Presenter(s): Megan Bam & Yusra Price

This 90-minute session combines play and reflection to surface the trade-offs, assumptions and conflicts that underpin data-driven strategies for student success.
 

Institutional logics provide valuable insights into decision-making and strategic planning by exploring the cultural beliefs, rules, and values that shape organisational and individual behaviours when implementing disruptive innovations (Christensen and Eyring, 2011), such as data analytics. Institutional logics are ‘…the socially constructed, historical patterns of material practices, assumptions, values, beliefs, and rules by which individuals produce and reproduce their material subsistence, organise time and space, and provide meaning to their social reality’ (Thornton & Ocasio, 1999, p. 804). In laymens terms ‘an institutional logic is the way a particular social world works’ (Thornton & Ocasio, 2012, p. 101).
 

Universities are shaped by the pursuit of knowledge, academic autonomy and high standards of excellence. At the same time, they face competing pressures from government regulation, financial sustainability, market competitiveness and professional academic values.
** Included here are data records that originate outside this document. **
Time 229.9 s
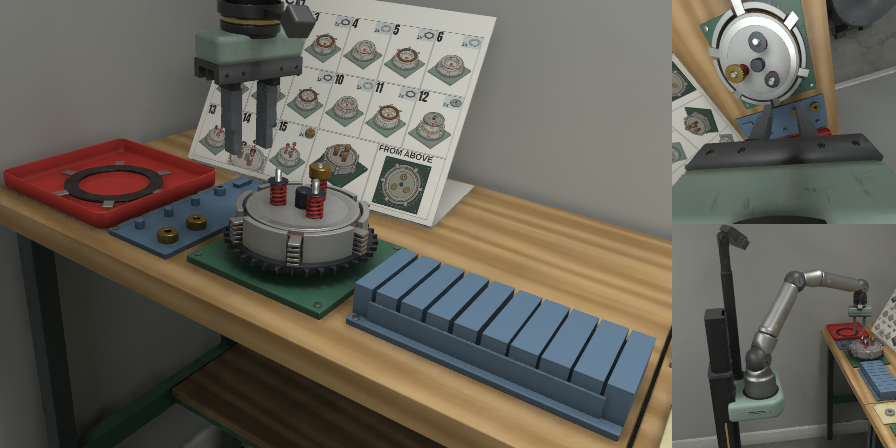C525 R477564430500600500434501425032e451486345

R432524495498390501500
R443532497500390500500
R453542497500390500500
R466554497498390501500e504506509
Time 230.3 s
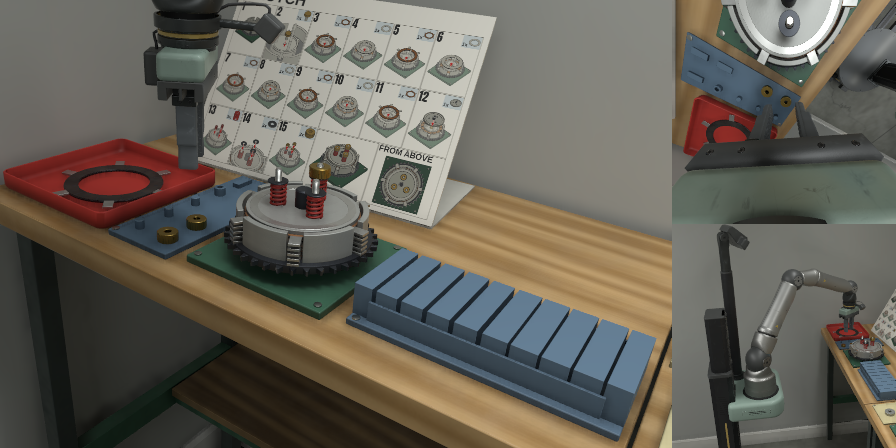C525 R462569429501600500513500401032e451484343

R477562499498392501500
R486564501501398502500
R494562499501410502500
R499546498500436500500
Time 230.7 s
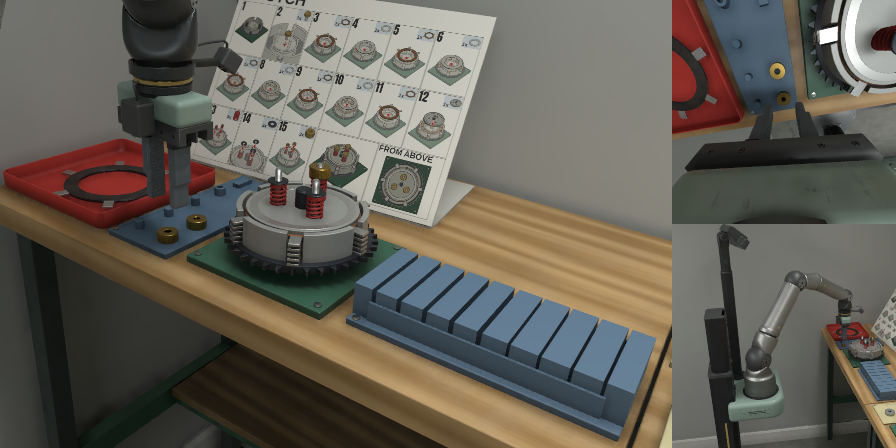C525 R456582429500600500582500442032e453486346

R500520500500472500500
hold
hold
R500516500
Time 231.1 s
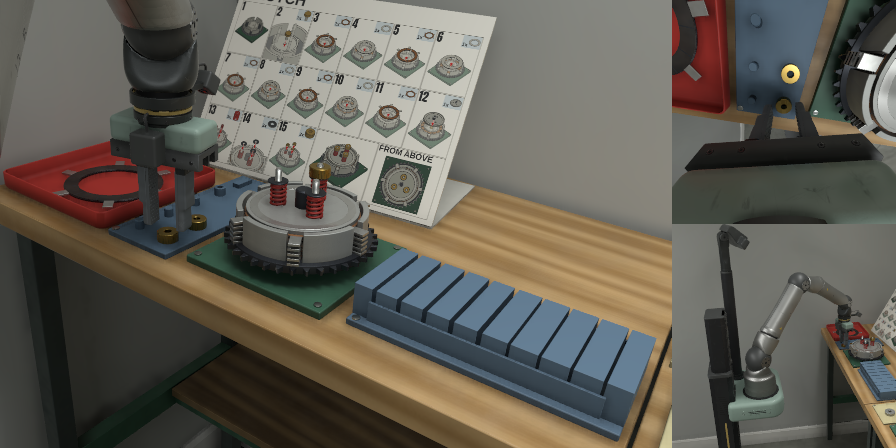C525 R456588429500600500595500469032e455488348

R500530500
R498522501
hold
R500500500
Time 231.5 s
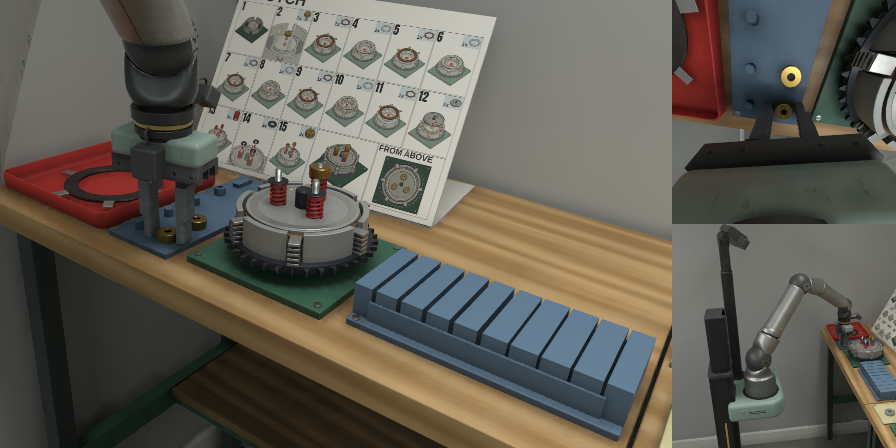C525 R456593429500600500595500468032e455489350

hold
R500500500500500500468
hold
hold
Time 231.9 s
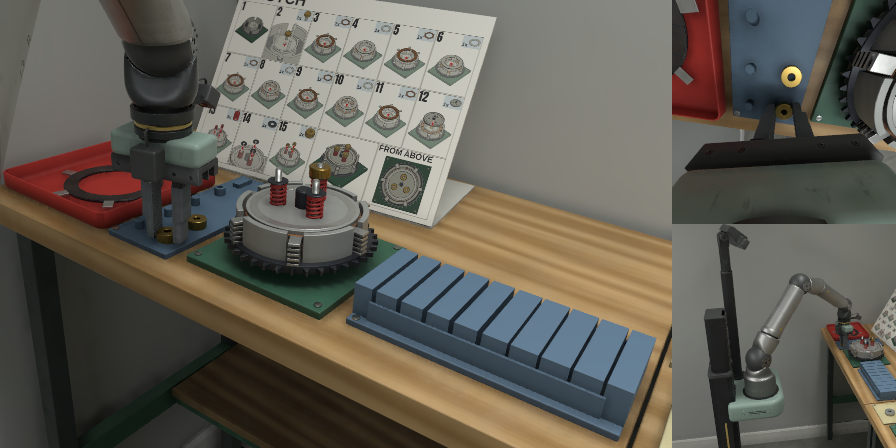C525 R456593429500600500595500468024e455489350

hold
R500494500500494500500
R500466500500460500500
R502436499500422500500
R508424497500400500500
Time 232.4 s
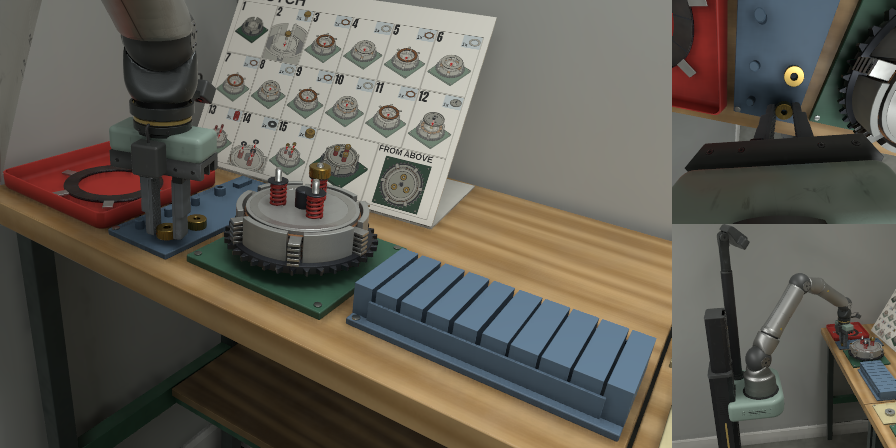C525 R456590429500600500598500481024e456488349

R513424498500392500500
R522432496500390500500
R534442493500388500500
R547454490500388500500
These demands reflect the influence of different institutional logics, such as the state, market, business and academic/professional, which often pull institutions in conflicting directions. In South Africa, these tensions are heightened by persistent inequities in student participation, completion and success rates.
 

Data analytics has emerged as a prominent strategy to address such disparities through tools such as dashboards, predictive models and early warning systems. However, critiques highlight the risks of deficit framing, racial profiling, surveillance and a loss of trust, raising questions about whether data-driven approaches really advance equity and success in higher education. Logics at Play is an interactive boardgame designed to investigate how institutional logics shape the implementation of data analytics in universities. Participants will work in teams of four to six people, adopting different institutional logics to navigate real-life dilemmas using event and data cards inspired by South African higher education contexts.
Participants will gain a deeper understanding of how institutional logics influence equity and success initiatives; have greater insight into the tensions between data, trust and social justice; and be familiarised with a practical tool to engage staff and students in meaningful dialogue about equity and student success.